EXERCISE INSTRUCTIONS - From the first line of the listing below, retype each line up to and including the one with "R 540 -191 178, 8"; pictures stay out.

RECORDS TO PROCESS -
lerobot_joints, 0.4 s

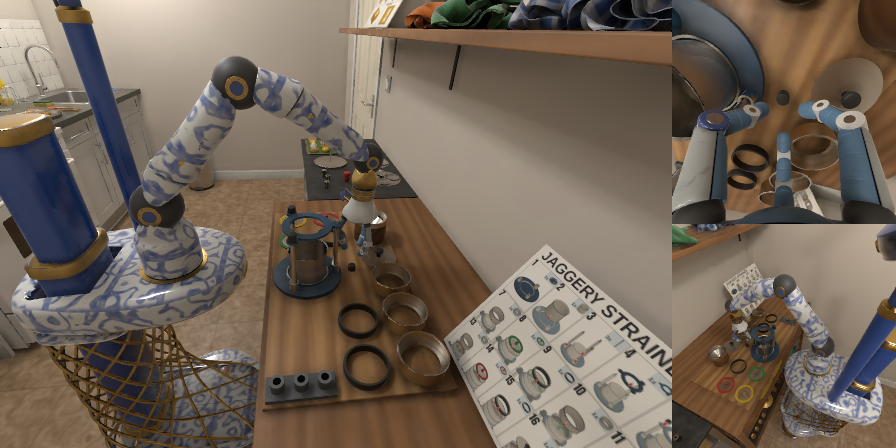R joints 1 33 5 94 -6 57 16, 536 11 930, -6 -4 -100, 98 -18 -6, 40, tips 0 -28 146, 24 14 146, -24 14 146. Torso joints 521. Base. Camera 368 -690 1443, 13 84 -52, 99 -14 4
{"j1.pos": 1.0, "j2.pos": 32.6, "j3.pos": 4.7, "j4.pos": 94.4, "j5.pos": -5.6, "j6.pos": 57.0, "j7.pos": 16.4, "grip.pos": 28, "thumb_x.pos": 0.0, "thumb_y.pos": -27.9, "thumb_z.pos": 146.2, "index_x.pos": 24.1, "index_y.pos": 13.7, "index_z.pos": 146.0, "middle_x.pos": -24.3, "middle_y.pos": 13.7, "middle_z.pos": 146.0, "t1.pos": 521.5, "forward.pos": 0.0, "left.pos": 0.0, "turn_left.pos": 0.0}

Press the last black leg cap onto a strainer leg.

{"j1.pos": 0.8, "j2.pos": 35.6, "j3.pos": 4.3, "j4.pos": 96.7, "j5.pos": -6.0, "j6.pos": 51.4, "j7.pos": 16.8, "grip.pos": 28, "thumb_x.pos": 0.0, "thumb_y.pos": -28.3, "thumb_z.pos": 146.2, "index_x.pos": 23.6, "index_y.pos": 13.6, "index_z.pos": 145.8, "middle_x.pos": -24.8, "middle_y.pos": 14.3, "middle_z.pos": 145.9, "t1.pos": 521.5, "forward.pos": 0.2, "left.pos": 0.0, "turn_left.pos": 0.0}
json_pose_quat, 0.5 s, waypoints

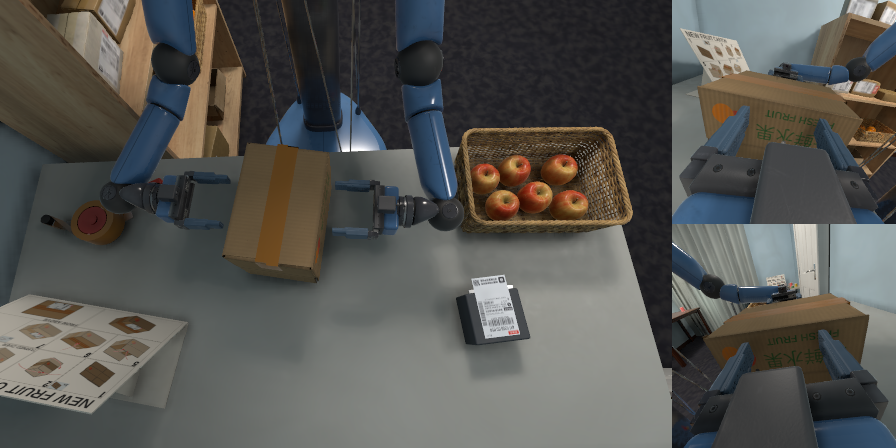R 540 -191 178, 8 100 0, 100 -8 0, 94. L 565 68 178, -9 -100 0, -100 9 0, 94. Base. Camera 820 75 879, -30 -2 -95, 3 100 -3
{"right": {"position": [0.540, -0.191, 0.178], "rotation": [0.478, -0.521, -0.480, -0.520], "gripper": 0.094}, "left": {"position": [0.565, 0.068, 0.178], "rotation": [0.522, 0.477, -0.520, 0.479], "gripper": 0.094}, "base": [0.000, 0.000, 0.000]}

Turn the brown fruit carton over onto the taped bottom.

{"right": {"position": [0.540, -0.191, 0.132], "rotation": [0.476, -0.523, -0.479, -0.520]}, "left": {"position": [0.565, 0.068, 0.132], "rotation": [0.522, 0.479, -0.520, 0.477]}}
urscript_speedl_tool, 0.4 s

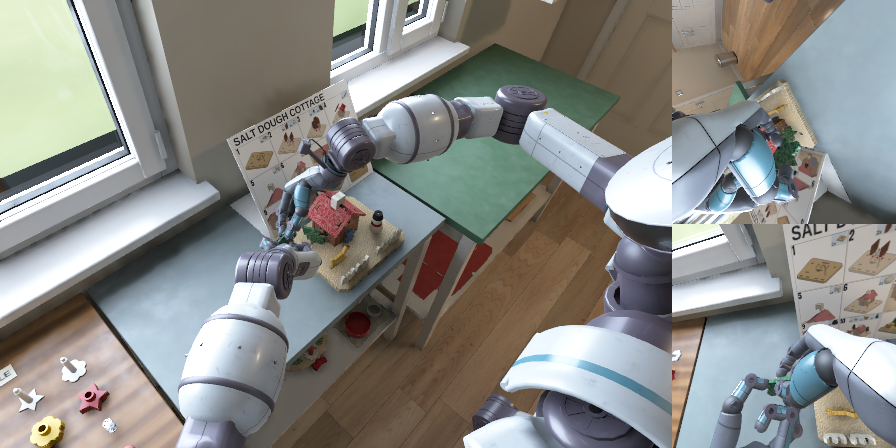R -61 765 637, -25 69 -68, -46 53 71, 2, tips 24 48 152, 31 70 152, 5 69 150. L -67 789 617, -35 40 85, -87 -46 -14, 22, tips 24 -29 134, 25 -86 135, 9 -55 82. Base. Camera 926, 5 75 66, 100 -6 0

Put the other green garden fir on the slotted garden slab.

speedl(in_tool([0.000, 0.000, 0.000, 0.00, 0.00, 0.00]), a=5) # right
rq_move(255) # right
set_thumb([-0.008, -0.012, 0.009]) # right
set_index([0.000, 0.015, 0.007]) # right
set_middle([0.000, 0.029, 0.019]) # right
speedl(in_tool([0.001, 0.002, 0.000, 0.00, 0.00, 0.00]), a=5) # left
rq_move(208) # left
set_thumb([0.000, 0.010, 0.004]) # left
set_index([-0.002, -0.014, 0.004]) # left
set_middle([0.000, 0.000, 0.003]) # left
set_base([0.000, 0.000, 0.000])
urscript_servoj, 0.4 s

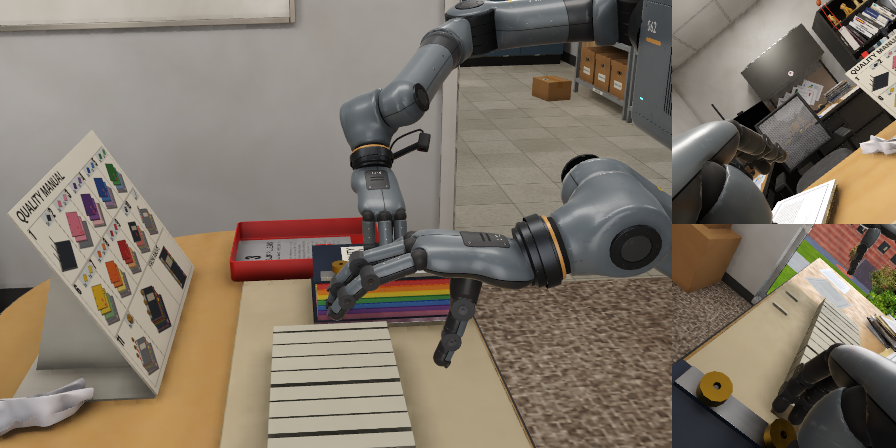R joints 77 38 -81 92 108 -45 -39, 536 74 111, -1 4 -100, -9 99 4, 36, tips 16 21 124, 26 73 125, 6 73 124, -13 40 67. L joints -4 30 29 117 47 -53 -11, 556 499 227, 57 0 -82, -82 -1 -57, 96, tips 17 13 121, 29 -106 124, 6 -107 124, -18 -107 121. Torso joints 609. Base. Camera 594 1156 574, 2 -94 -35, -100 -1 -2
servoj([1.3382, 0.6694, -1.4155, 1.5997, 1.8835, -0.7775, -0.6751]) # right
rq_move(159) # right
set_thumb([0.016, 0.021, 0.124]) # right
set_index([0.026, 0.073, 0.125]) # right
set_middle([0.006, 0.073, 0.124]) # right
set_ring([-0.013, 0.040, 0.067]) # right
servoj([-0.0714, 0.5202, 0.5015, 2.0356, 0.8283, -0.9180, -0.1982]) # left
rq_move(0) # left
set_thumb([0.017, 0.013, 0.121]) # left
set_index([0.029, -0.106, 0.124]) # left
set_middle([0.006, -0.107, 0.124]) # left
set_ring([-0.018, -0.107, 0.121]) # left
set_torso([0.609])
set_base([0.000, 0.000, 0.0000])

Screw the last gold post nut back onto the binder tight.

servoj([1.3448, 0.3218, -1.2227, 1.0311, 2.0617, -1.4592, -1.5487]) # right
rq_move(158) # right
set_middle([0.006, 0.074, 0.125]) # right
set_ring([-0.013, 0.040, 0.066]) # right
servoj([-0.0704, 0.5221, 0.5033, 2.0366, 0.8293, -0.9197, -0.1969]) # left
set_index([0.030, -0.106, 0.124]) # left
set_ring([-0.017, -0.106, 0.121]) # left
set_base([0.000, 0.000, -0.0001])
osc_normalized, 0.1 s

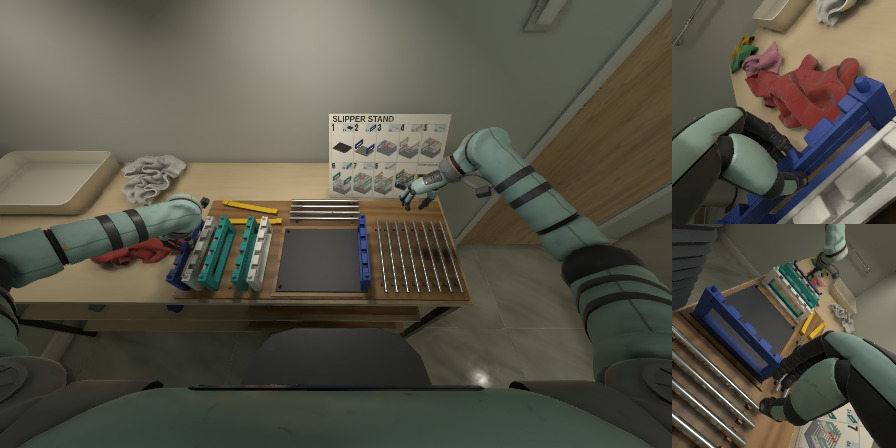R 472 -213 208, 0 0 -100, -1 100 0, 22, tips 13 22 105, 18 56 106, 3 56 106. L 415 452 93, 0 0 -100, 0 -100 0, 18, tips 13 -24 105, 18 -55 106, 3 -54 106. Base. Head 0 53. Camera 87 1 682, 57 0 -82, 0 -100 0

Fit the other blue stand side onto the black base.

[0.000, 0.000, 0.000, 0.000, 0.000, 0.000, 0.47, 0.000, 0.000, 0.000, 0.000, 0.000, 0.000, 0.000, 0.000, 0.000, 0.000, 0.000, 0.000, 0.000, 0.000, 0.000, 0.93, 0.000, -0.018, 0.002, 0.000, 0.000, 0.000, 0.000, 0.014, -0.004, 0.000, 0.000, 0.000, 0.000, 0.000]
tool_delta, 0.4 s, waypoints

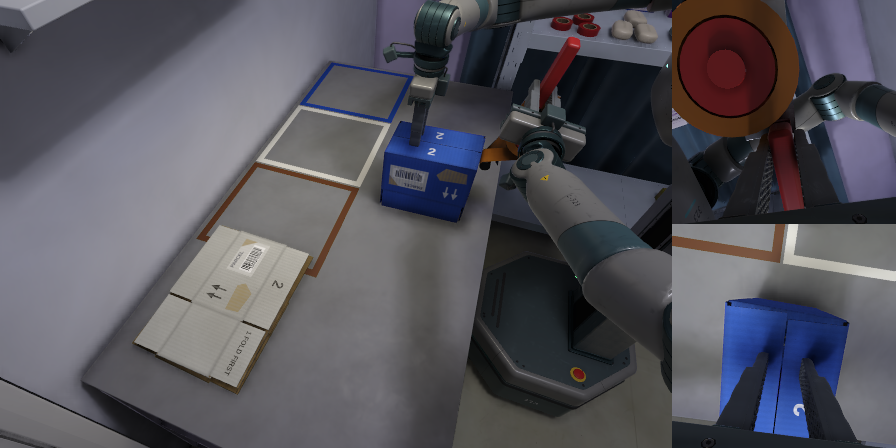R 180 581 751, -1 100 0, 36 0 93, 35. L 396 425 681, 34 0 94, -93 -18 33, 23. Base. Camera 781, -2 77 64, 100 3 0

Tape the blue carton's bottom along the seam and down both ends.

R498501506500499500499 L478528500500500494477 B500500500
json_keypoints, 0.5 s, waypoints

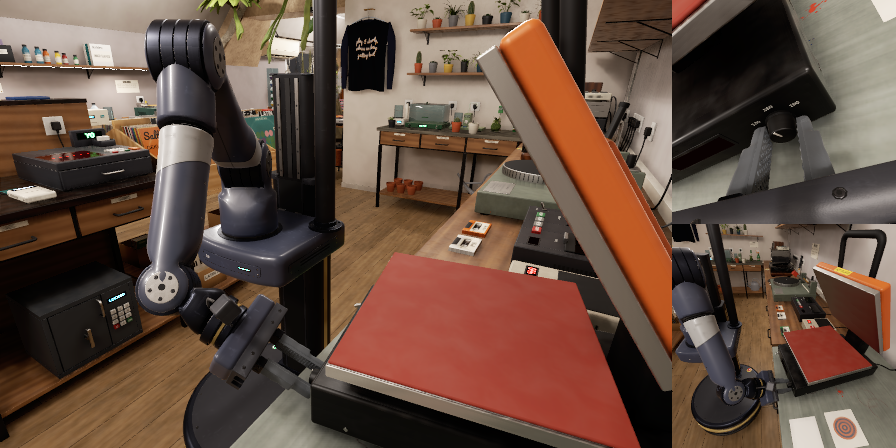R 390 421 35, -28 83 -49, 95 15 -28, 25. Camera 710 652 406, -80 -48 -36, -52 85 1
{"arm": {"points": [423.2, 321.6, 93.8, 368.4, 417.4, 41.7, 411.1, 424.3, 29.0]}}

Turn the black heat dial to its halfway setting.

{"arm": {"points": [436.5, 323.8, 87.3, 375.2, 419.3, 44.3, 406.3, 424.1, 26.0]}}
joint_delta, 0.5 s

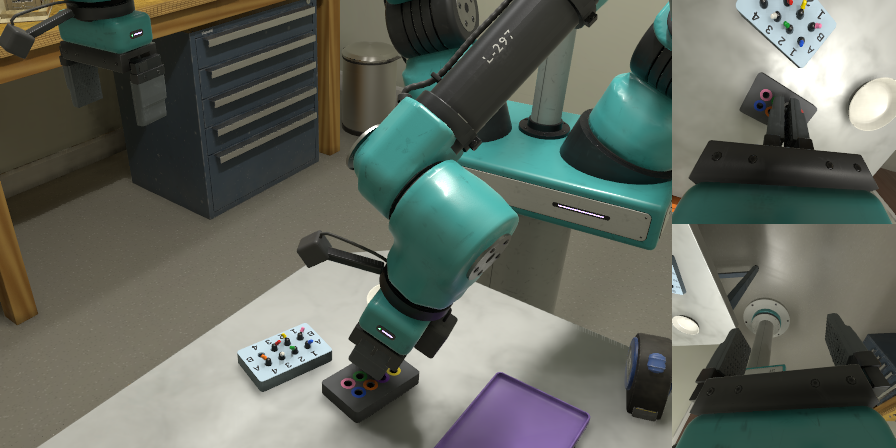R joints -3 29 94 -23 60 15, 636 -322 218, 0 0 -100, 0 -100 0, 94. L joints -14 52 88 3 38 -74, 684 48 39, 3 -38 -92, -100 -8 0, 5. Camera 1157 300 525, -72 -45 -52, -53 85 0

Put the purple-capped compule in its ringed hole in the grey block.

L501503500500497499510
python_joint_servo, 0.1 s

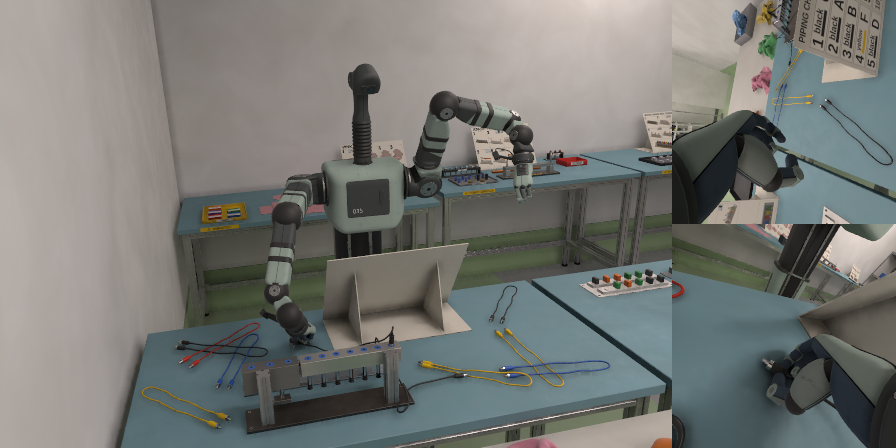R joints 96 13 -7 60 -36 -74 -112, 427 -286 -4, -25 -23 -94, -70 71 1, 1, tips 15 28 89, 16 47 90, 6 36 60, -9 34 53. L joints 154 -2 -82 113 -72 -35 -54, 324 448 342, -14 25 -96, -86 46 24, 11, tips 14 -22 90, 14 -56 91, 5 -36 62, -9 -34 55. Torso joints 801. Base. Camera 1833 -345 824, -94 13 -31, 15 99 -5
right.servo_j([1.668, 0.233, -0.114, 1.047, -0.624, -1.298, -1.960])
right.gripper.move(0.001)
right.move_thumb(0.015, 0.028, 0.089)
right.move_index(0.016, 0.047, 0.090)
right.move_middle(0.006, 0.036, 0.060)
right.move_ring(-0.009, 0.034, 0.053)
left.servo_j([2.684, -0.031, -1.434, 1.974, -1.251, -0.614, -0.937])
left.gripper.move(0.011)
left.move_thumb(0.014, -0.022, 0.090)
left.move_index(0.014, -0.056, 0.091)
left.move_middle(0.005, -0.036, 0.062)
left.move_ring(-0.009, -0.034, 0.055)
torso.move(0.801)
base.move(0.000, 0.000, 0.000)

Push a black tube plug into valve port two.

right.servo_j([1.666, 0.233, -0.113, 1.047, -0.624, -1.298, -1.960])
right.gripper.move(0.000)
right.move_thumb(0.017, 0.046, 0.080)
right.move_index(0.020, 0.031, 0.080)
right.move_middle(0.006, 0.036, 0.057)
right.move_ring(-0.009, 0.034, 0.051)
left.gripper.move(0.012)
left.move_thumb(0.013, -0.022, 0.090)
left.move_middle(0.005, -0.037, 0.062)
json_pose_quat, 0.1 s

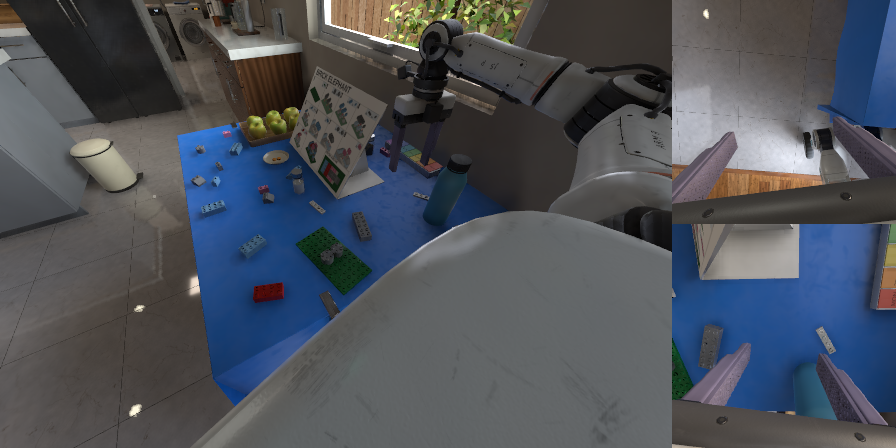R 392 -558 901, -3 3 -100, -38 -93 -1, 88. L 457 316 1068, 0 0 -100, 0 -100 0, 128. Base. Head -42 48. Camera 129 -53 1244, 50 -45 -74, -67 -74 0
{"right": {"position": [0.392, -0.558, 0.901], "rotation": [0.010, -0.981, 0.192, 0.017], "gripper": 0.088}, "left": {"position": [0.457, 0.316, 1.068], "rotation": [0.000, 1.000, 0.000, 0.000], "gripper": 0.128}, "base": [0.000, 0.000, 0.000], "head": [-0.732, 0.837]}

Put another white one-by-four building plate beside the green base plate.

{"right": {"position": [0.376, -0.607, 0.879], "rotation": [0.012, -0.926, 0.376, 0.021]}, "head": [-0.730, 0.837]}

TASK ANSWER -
lerobot_joints, 0.4 s

R joints 1 33 5 94 -6 57 16, 536 11 930, -6 -4 -100, 98 -18 -6, 40, tips 0 -28 146, 24 14 146, -24 14 146. Torso joints 521. Base. Camera 368 -690 1443, 13 84 -52, 99 -14 4
{"j1.pos": 1.0, "j2.pos": 32.6, "j3.pos": 4.7, "j4.pos": 94.4, "j5.pos": -5.6, "j6.pos": 57.0, "j7.pos": 16.4, "grip.pos": 28, "thumb_x.pos": 0.0, "thumb_y.pos": -27.9, "thumb_z.pos": 146.2, "index_x.pos": 24.1, "index_y.pos": 13.7, "index_z.pos": 146.0, "middle_x.pos": -24.3, "middle_y.pos": 13.7, "middle_z.pos": 146.0, "t1.pos": 521.5, "forward.pos": 0.0, "left.pos": 0.0, "turn_left.pos": 0.0}

Press the last black leg cap onto a strainer leg.

{"j1.pos": 0.8, "j2.pos": 35.6, "j3.pos": 4.3, "j4.pos": 96.7, "j5.pos": -6.0, "j6.pos": 51.4, "j7.pos": 16.8, "grip.pos": 28, "thumb_x.pos": 0.0, "thumb_y.pos": -28.3, "thumb_z.pos": 146.2, "index_x.pos": 23.6, "index_y.pos": 13.6, "index_z.pos": 145.8, "middle_x.pos": -24.8, "middle_y.pos": 14.3, "middle_z.pos": 145.9, "t1.pos": 521.5, "forward.pos": 0.2, "left.pos": 0.0, "turn_left.pos": 0.0}
json_pose_quat, 0.5 s, waypoints

R 540 -191 178, 8 100 0, 100 -8 0, 94. L 565 68 178, -9 -100 0, -100 9 0, 94. Base. Camera 820 75 879, -30 -2 -95, 3 100 -3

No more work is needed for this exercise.